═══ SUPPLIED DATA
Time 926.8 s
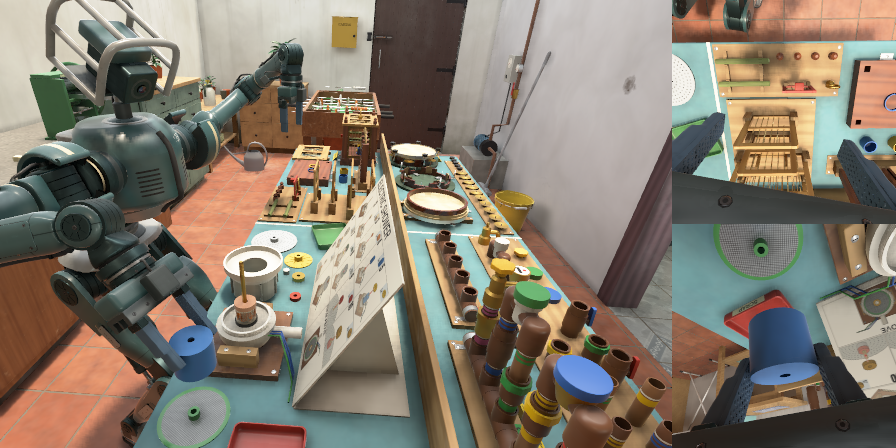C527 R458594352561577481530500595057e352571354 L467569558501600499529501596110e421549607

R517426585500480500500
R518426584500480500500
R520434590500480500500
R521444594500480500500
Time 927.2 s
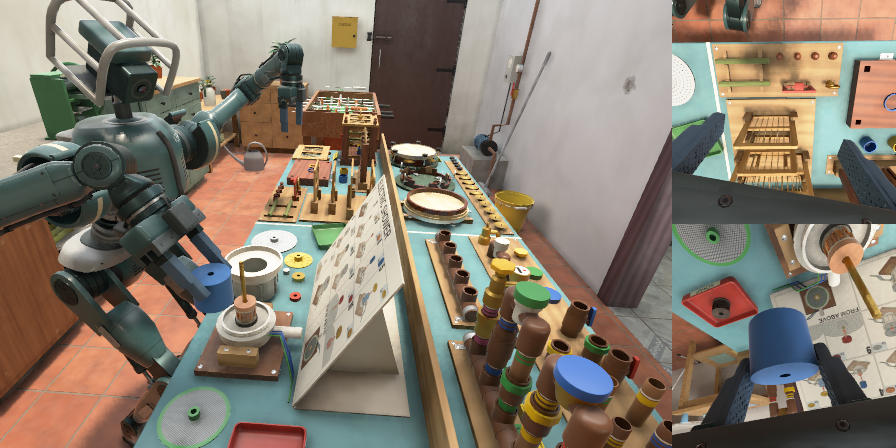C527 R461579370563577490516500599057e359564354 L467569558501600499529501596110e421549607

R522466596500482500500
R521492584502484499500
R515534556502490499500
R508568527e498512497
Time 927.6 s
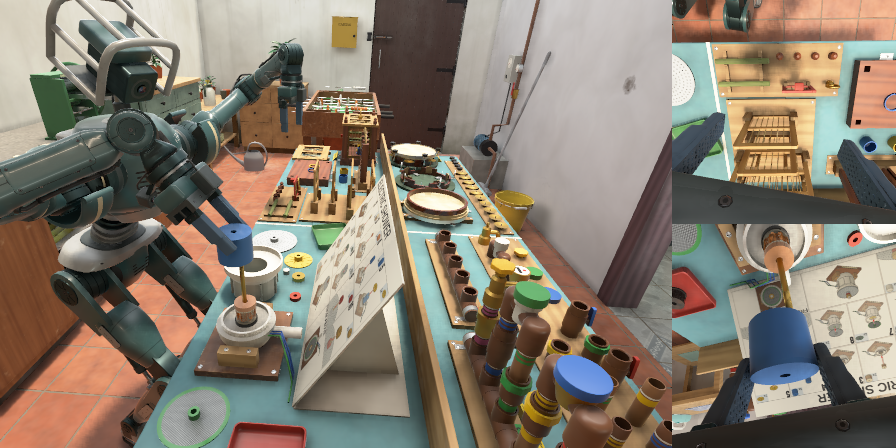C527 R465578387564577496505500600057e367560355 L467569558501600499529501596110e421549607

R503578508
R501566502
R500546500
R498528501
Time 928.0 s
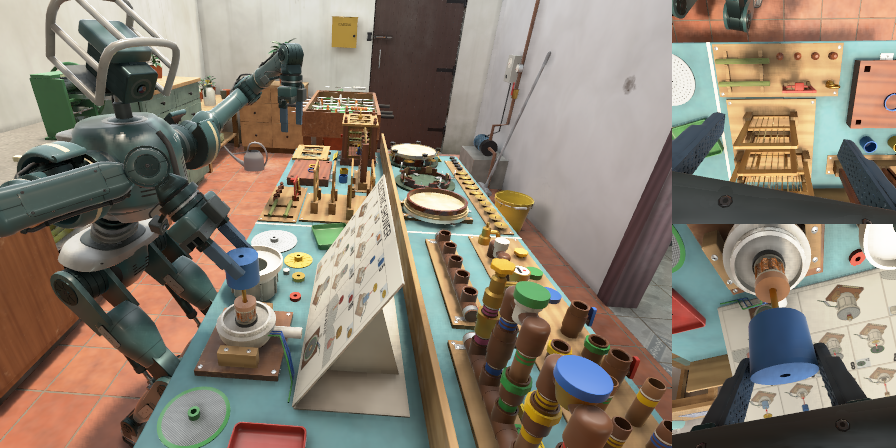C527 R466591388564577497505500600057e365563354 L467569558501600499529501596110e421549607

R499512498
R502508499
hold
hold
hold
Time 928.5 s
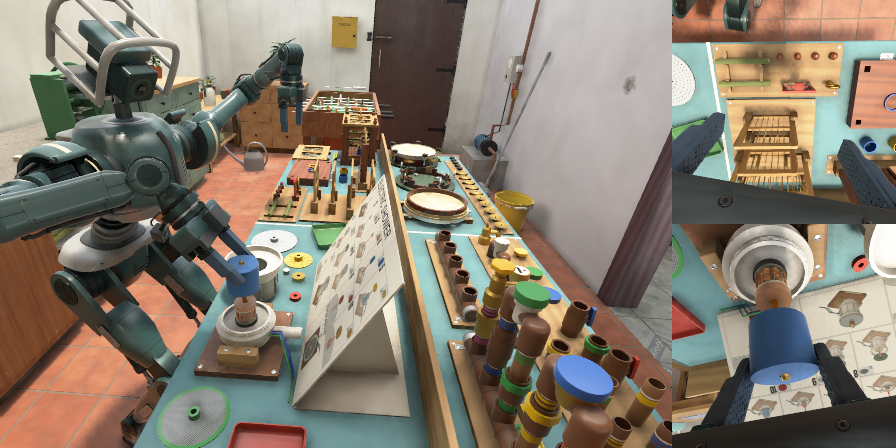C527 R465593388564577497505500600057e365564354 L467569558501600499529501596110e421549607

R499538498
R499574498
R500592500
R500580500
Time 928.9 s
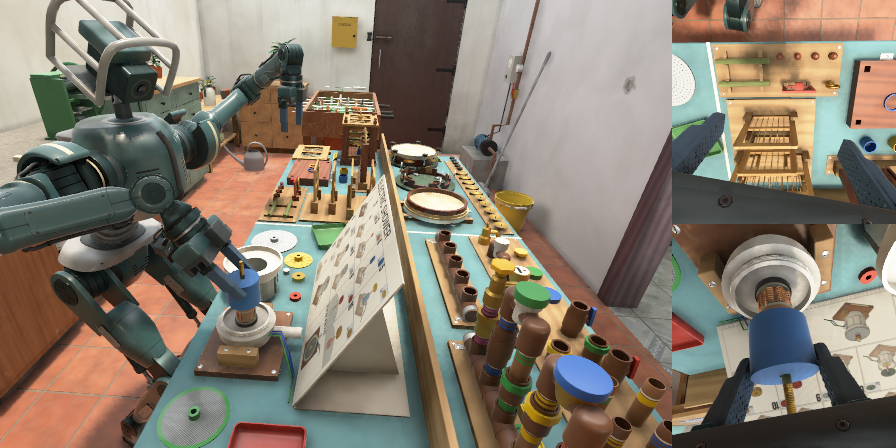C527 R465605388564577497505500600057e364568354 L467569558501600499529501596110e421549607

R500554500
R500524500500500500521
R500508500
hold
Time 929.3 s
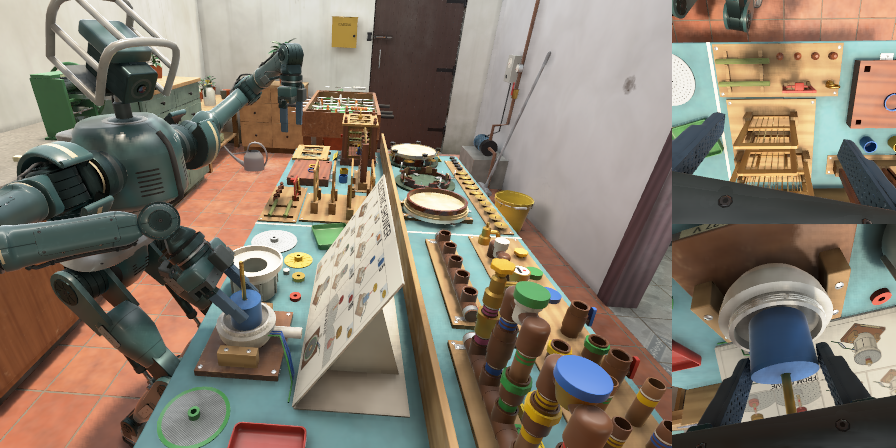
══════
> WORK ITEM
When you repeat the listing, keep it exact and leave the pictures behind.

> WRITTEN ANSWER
Time 926.8 s
C527 R458594352561577481530500595057e352571354 L467569558501600499529501596110e421549607

R517426585500480500500
R518426584500480500500
R520434590500480500500
R521444594500480500500
Time 927.2 s
C527 R461579370563577490516500599057e359564354 L467569558501600499529501596110e421549607

R522466596500482500500
R521492584502484499500
R515534556502490499500
R508568527e498512497
Time 927.6 s
C527 R465578387564577496505500600057e367560355 L467569558501600499529501596110e421549607

R503578508
R501566502
R500546500
R498528501
Time 928.0 s
C527 R466591388564577497505500600057e365563354 L467569558501600499529501596110e421549607

R499512498
R502508499
hold
hold
hold
Time 928.5 s
C527 R465593388564577497505500600057e365564354 L467569558501600499529501596110e421549607

R499538498
R499574498
R500592500
R500580500
Time 928.9 s
C527 R465605388564577497505500600057e364568354 L467569558501600499529501596110e421549607

R500554500
R500524500500500500521
R500508500
hold
Time 929.3 s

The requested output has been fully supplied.